Table of contents
- Introduction
- Audience
- Prerequisites
- Architecture
- RED Metrics
- Step 1 - Setup a .Net 6 WebAPI Project
- Step 2 - Create a Metrics Definitions Class
- The distribution of observations : request_duration_seconds_bucket
- The frequency of observations : request_duration_seconds_count
- The sum of observations : request_duration_seconds_sum
- Step 3 - Implement the Metrics Middleware
- Step 4- Register Metrics Reporter and Middleware
- Step 5 - Add a Custom "Problem" Method
- Step 6 - Add a Long-Running Method
- Step 7 - Verify the Metrics Endpoint
- Step 8 - A Working Example
- Conclusion
- Further Reading
Introduction
Observability is the ability to understand and measure the state of a system based on the data it generates. Observability is made up of metrics, traces, and logs. These three are often called the pillars of observability.
Observability is a key aspect of customer success metrics and is a must-have for any DevOps platform.
This article focuses on implementing Observability using the RED method.

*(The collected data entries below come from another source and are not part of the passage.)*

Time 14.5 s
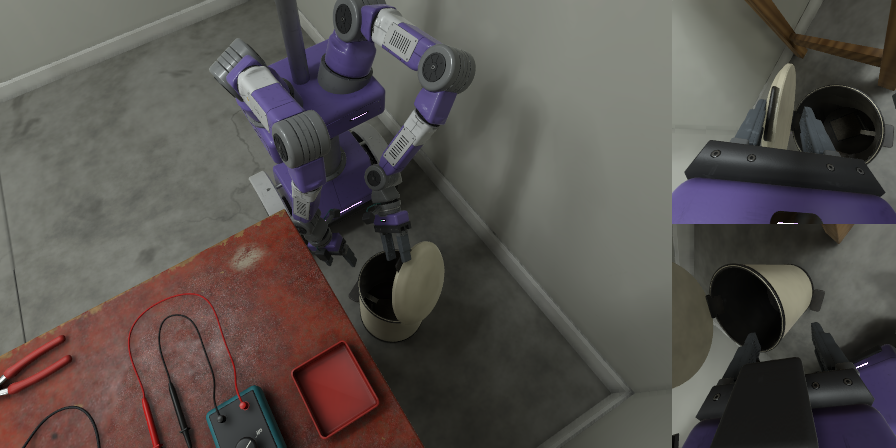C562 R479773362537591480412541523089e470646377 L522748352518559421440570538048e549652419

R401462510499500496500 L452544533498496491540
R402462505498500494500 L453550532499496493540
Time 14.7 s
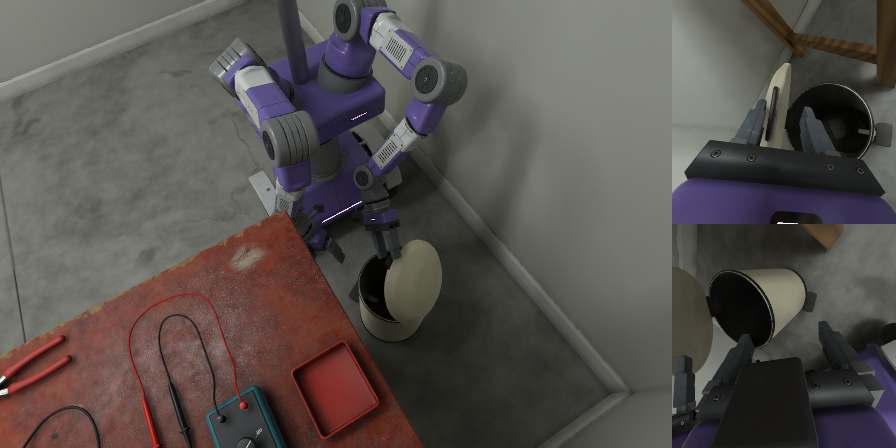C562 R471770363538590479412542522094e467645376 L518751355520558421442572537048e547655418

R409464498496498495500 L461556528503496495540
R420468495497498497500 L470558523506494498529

To achieve this, we will use Prometheus client instrumentation to extract metrics from a .Net6 API. Once the metrics are available, we will use Prometheus Query Language (PromQL) to build Grafana dashboards. Part two of this series will cover the design of the dashboards.
Audience
To complete this tutorial, you must have a basic understanding of Docker, REST APIs, and System Monitoring.
Prerequisites
To follow along, you will need the following:
.Net6 SDK and runtime installation on your local machine.
Postman installation on your local machine or any other REST client.

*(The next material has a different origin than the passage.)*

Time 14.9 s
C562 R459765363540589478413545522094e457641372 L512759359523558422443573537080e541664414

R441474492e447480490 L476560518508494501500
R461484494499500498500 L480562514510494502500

Clone the source code and troubleshooting guide here.
Docker installation on your local machine.
Once you have finished the setup, you can continue with this article.
Architecture
This is what we are going to build:
RED Metrics
The RED method states that for every resource, you should monitor:
Rate: the number of requests per second.
Errors: the number of requests that are failing.

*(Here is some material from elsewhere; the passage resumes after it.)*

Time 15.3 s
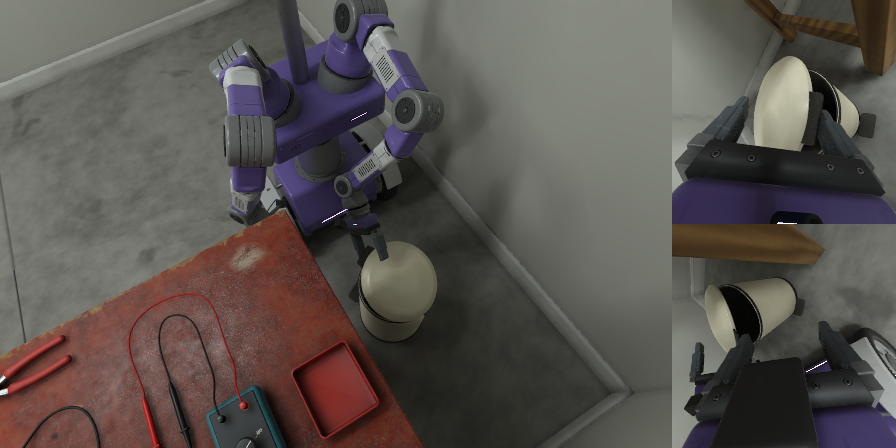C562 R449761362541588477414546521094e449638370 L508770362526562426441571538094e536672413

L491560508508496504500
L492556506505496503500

Duration: the amount of time requests take.
Step 1 - Setup a .Net 6 WebAPI Project
To start, we need to spin up a .Net 6 WebAPI project using the .Net CLI. We choose the .Net 6 SDK because it is a Long Term Support (LTS) release. LTS releases are desirable because they have a longer support lifecycle, which means the code in this tutorial code will work for a reasonably extended period.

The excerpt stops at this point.